Wisconsin cheesemakers are facing rising prices sparked by a budding trade war between the United States and its key trading partners around the world.
But some analysts believe the current price spikes are No. 2 on the long-term problem list for the state’s cheese industry, behind product naming restrictions put in place in recent years by the European Union as part of its international trade policy.
Mexico has become a focal point for Wisconsin’s cheese exporters, both on price and naming rights. No country buys more Wisconsin cheese than Mexico, but tariff-driven higher prices and confusing new names on cheese labels sparked by EU policies have already cut into the Wisconsin cheese market.
Plymouth-based Sartori has seen sales in Mexico plummet around 20 percent and that was before the tariffs were imposed, according to president Jeff Schwager. “That’s just from switching the names,” he said.
Mark Stephenson, the director of dairy policy analysis for UW-Madison’s College of Agriculture and Life Sciences, addressed the current double whammy faced by Wisconsin cheesemakers.
“Even if we can kind of get this trade stuff behind us and we can start to successfully renegotiate trade pacts with other countries or blocks of countries, those other things are still in place and it makes it just that much harder for us,” Stephenson said. “It’s non-tariff barrier to trade and it’s going to take a long, hard time to recover from it.”
The confusing new names on the labels are the result of a new EU-Mexico trade deal completed before President Donald Trump imposed tariffs on certain goods coming into the U.S. from key trading partners. Some industry experts believe the negatives associated with the EU’s naming restrictions will eventually outweigh any positive benefits that could come out of the trade war.
The EU-Mexico deal includes a provision restricting Mexico’s other trading partners from selling products with names that correspond to a region in Europe. Examples are Parmesan cheese or champagne.
U.S. cheesemakers can use generic Spanish words to identify some of their products sold in the Mexican market, such as “parmesano” for Parmesan cheese, Schwager said.

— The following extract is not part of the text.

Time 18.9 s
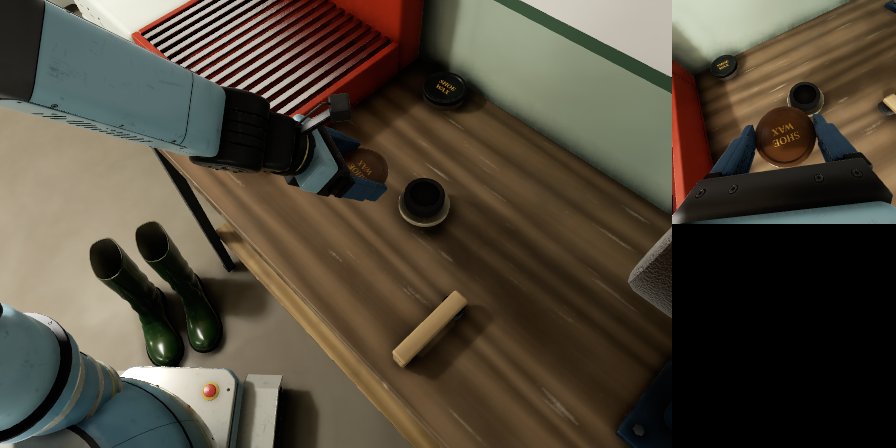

But other cheeses, like Asiago, are more problematic.
The EU’s trade agreement with Mexico also prohibits U.S. cheesemakers from using protected names in marketing campaigns, Schwager said. So after Sartori renamed its Asiago sold in Mexico to Sartiago, it couldn’t run ads in Mexico saying, “Our Asiago is now called Sartiago.”
Analysts say that unless an international court sides with the United State’s position that all cheese names are generic, no one is sure when the naming problem will get fixed.
The U.S. has been battling the EU over the geographic naming restriction during trade negotiations dating back to the Obama administration. Schwager says the EU got the upper hand by taking an aggressive approach toward completing agreements with almost all of trading partners. A key element in those agreements was the restriction provision to help the EU dairy industry.
The EU’s priority has been to make less complex deals, according to Schwager. “They’re focusing on what’s important to them right now and getting that stuff locked in,” he said. “It may not cover everything (initially), but they can come back and add to it as time goes on.”
The EU also has a trade agreement with Canada that already is having long-lasting effects, Schwager said. Since the agreement was signed, the EU’s share of the imported cheese market in Canada has climbed 12 points to 70 percent, he said.
Stehenson said the geographic naming restrictions and tariffs are hitting just when U.S. and Wisconsin cheese exports are at high level around the world.
“It’s becoming a more popular product in countries where it hadn’t been,” he said. “China is a good example. They have a middle class that’s moving up into upper middle class and it has the buying power to buy the cheese they have developed a taste for. So those are certainly lost opportunities for us, too.”
Schwager believes the EU’s efforts to thwart American cheese sales abroad is a measure of respect.
“I don’t like the position we’re in but I do think it has given us an opportunity to make the rest of the world aware that cheese from the United States is not what it used to be,” he said.
“It’s not just Velveeta or Kraft singles. The U.S. industry has come a long way. I don’t think it ever would have been picked on like this 20 years ago.”